A network adapter may be provided, and the terminal apparatus 200
may be connected to the network 300 through a wired communication
line.
[0044] FIG. 7 is a diagram illustrating the functional
configuration of a terminal apparatus 200. As illustrated in FIG.
7, the terminal apparatus 200 includes a time information setting
unit 21, a timer unit 22, an information acquiring unit 23, an
information holding unit 24, and an information transmitting unit
25.
[0045] The time information setting unit 21 is implemented, for
example, by using the ASSP 201 (CPU 201a), the RAM 203, and the
antenna 208 that are illustrated in FIG. 6. The time information
setting unit 21 receives time data that is output from the time
information output unit 11 of the management server 100, and sets
time in the terminal apparatus 200. Specifically, the ASSP 201
stores the received time data in the RAM 203. The ASSP 201
determines time on the basis of the time data stored in the RAM
203. The time data is received, for example, when authentication
setting (pairing) for recognizing each other on the network 300 is
performed between the terminal apparatus 200 and the management
server 100. The time data may be received regularly, such as every
a few days or every a few weeks.
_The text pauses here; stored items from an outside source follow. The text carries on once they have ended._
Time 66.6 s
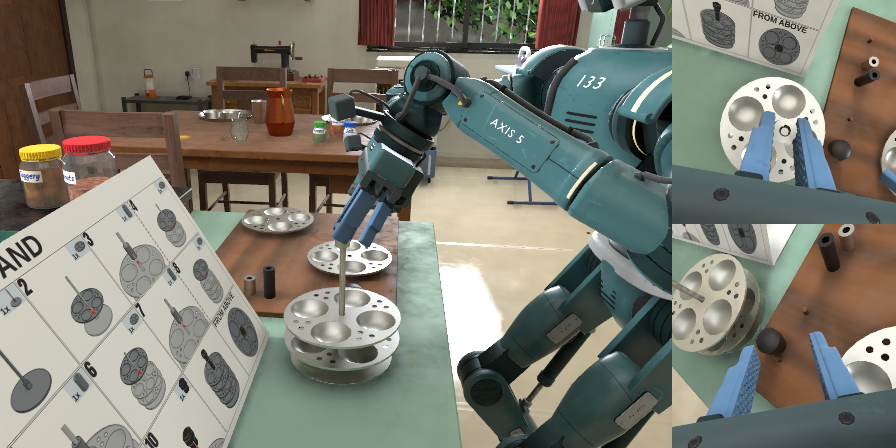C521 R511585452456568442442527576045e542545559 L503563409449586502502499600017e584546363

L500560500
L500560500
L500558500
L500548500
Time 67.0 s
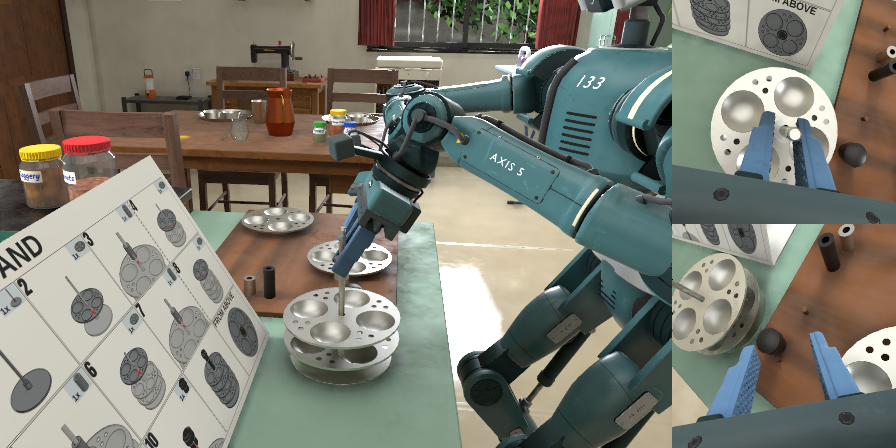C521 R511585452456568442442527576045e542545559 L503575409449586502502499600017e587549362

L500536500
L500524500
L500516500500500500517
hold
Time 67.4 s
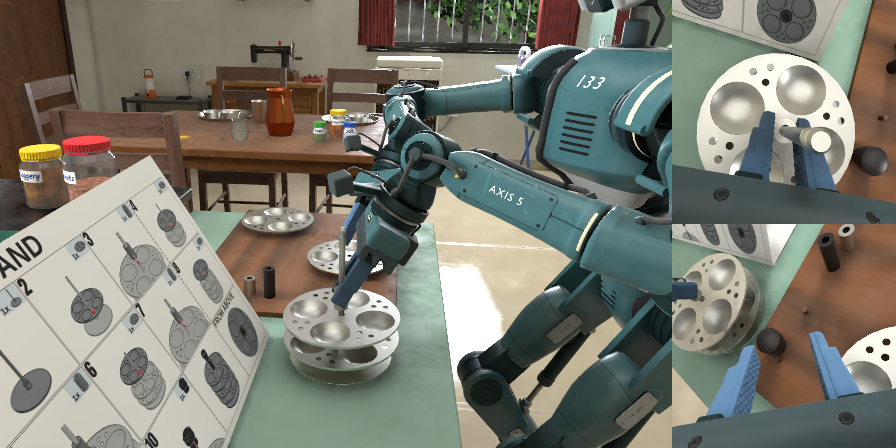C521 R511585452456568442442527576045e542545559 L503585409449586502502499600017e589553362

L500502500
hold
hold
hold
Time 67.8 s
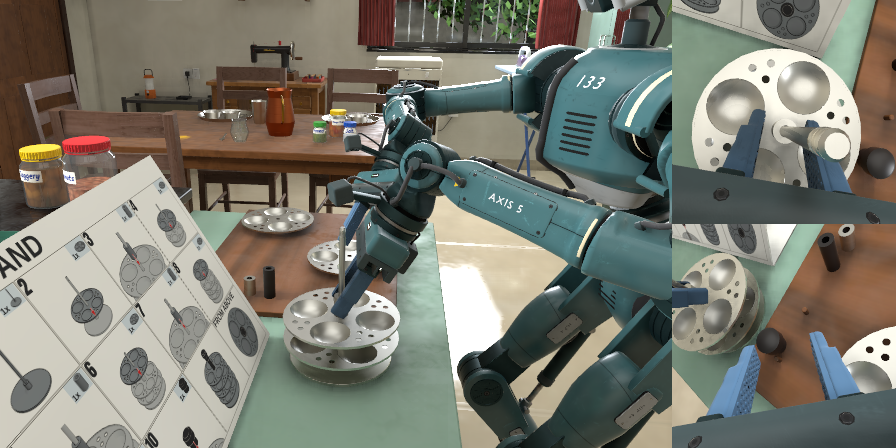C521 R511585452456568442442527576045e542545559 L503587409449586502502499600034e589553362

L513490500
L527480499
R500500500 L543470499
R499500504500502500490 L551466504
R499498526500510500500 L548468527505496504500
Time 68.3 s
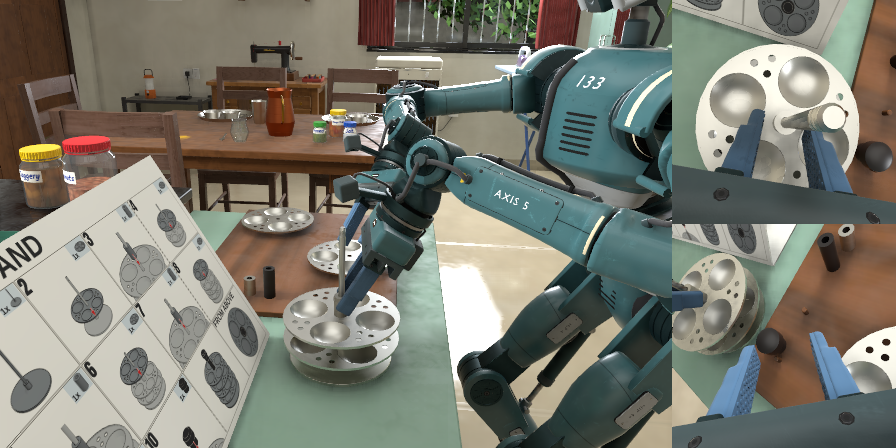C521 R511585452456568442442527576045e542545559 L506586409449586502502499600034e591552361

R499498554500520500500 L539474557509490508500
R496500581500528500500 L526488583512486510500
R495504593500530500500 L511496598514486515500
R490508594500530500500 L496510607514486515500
In addition, the time information
setting unit 21 receives time difference information transmitted
from the synchronization controller 12 of the management server 100
on the basis of a specific timing condition serving as a time
adjustment condition, and updates the time data stored in the RAM
203 on the basis of the received difference information.
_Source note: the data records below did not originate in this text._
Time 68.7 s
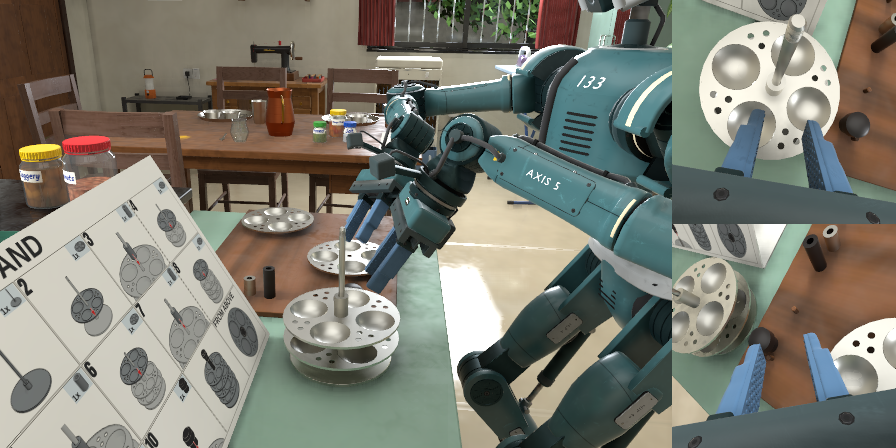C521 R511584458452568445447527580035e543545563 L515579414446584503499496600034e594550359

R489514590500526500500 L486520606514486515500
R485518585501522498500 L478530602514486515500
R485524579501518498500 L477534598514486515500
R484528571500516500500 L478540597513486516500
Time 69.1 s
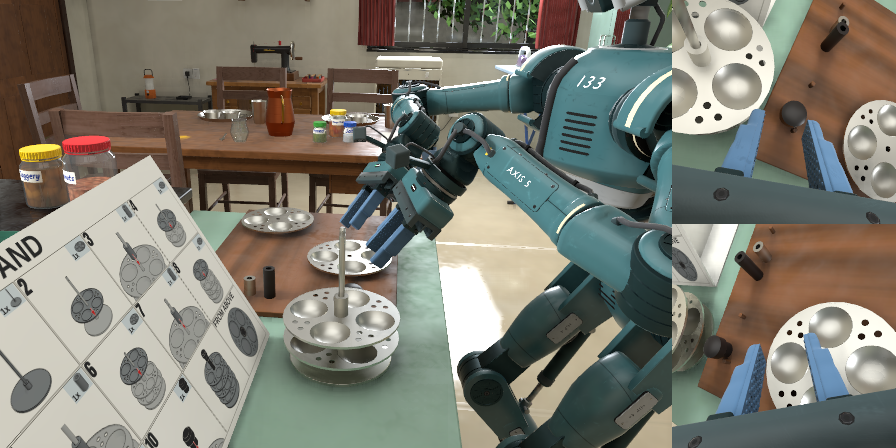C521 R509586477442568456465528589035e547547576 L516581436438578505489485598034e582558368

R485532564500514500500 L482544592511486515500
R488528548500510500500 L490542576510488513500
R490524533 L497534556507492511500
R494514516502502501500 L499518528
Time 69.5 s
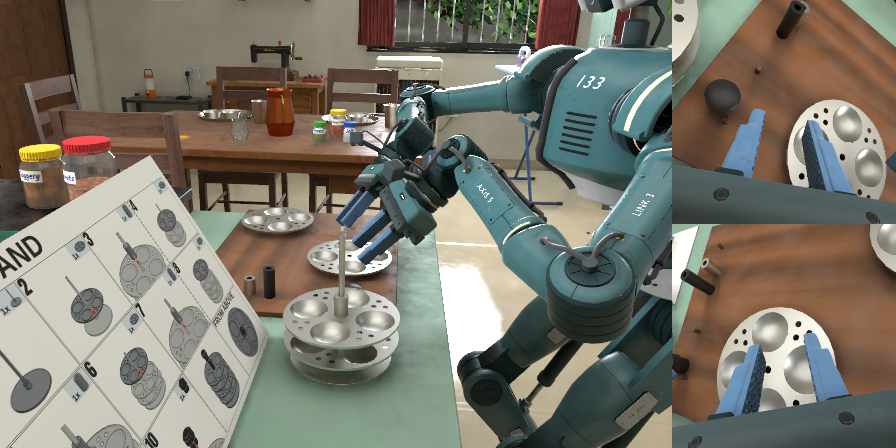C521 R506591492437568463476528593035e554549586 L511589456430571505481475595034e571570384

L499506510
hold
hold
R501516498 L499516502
[0046] The timer unit 22 is implemented, for example, by using the
ASSP 201 (CPU 201a), the RAM 203, and the oscillator 207 that are
illustrated in FIG. 6. The timer unit 22 measures elapsed time on
the basis of the clock signals generated by the oscillator 207. The
timer unit 22 specifies the current time (time information) in the
terminal apparatus 200 on the basis of the measured elapsed time
and the time data stored in the RAM 203 by the time information
setting unit 21.
[0047] The information acquiring unit 23 is implemented, for
example, by using the sensors 204, 205, and 206 and the ASSP 201
(CPU 201a) that are illustrated in FIG. 6. The information
acquiring unit 23 obtains sensor data obtained through detection
performed by the sensors 204, 205, and 206. The information
acquiring unit 23 may obtain detection results of the sensors 204,
205, and 206 all the time in accordance with the specification of
the terminal apparatus 200 and the type or the like of a target
from which the sensors 204, 205, and 206 are to obtain
environmental information. Alternatively, the information acquiring
unit 23 may obtain the detection results when a specific condition
is satisfied.
[0048] The information holding unit 24 is implemented, for example,
by using the ASSP 201 (CPU 201a) and the RAM 203 that are
illustrated in FIG. 6. The information holding unit 24 holds sensor
data obtained by the information acquiring unit 23.
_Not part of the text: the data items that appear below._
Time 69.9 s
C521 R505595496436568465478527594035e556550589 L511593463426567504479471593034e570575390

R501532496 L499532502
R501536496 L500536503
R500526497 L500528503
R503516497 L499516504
[0049] The information transmitting unit 25 is implemented, for
example, by using the ASSP 201 (CPU 201a), the RAM 203, and the
antenna 208 that are illustrated in FIG. 6. The information
transmitting unit 25 transmits the sensor data held by the
information holding unit 24 and information about the current time
specified by the timer unit 22, to the management server 100 at
respective timings specified by the setting instruction received
from the management server 100. Specifically, the information
transmitting unit 25 transmits the sensor data on the basis of the
timing condition (communication-enabled condition) which is used to
transmit sensor data and which is specified by the setting
instruction. The communication-enabled condition may be, for
example, a setting indicating a condition that is regularly
satisfied, such as every hour. The information transmitting unit 25
transmits information about the current time specified by the timer
unit 22 on the basis of the timing condition (time adjustment
condition) which is used to transmit time information (information
used in the synchronization control performed by the
synchronization controller 12 of the management server 100) and
which is specified by the setting instruction. The time adjustment
condition may be, for example, a setting indicating a condition
that is regularly satisfied, such as a specific time every day. The
communication-enabled condition and the time adjustment condition
are obtained from the setting instruction transmitted from the
terminal setting unit 13 of the management server 100, and are
stored, for example, in the RAM 203.
[0050] A case in which the information transmitting unit 25 fails
to transmit sensor data to the management server 100 will be
discussed. For example, either of the following cases may occur: a
case in which the management server 100 has not entered the
reception-enabled state because the current time specified by the
timer unit 22 of the terminal apparatus 200 deviates from the time
indicated by the RTC 103 of the management server 100; a case in
which the power supply of the management server 100 has been turned
off; and a case in which a failure occurs in a communication line.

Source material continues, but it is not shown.